I'm slowly evolving from the intimidated position of choking down the sludge that I am dished out in belief that it's what I deserve based on what I have been told by the outside world, to knowing and believing that I am the one who gets to decide what I deserve and can digest the consequences of my actions accordingly, along with the rewards of the fearless taking of what is mine without remorse. Crappy things happen in life. Sometimes we don't deserve them. Thinking I can avoid them by imagining good things is just a setup for major disappointment.

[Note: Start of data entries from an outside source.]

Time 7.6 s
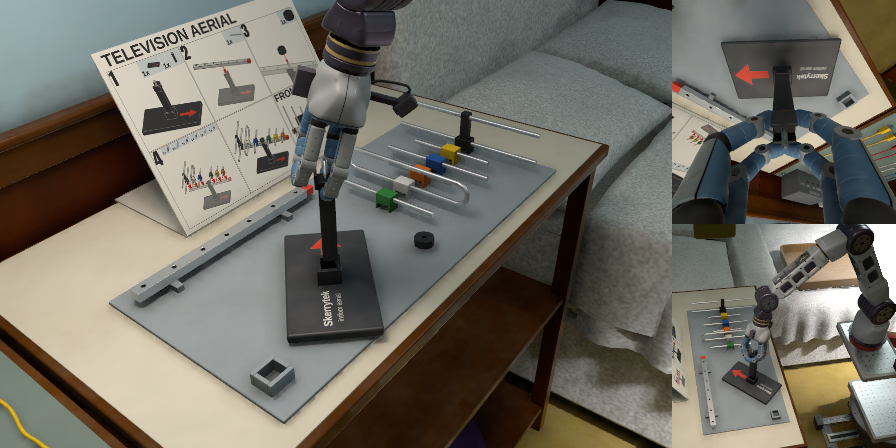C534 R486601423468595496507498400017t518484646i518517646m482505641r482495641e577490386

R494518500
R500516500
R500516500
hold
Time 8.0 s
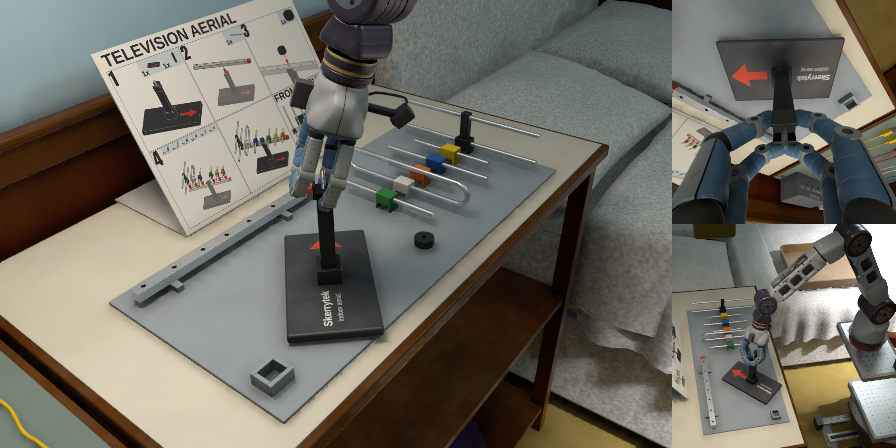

But good things happen too. Not because I imagine them, but because I have decided to move forward one (sometimes painful) step at a time in the direction that I know is right and that opens doors. Sometimes, occasionally, or, if I am honest, often, The direction that "I knew" was right ends up being slightly off course, but I have learned from experience that there is something down every path for me, even if it's the wrong one. Because no wrong turns. Because sometimes the wrong way ends up being the adventure you didn't expect that changes your life. Sometimes it seems like a lucky break, but most of the times I've been lucky it's because a step that I took somewhere along the way put me in the position to run into an opportunity. Seneca says that "Luck Is What Happens When Preparation Meets Opportunity," and I want to be prepared for the opportunities, not just wishing for them.

If manifesting works for my friend (who is still wrong), then that's great, but I see the hard work that he's doing, the steps he's taking, to "manifest" the good things and open doors in his life. If he wants to give credit to some higher mystical powers for his wins, that's his choice, but I plan on taking credit for the shit that I have to slog through to get where I want to be.

I believe in good things alright, I can see them in my mind's eye, but imagining and hoping isn't the thing. It's the getting back up and dusting off your ass when life kicks you square in the gut and tells you to stay down - that's what wins the day. It's the courage to ask for what you know you deserve, and not apologize, which I am still learning. It's the balls to keep going, step by step, down a path that sometimes seems bleak and endless and lonely, knowing that right around one of those corners all the trudging will pay off for a little while. But it's the trudging, not the dreaming, that gets you around the corner.

So what he calls manifesting I call manual labor, or hard work, and we can agree to disagree. (But I am still right.)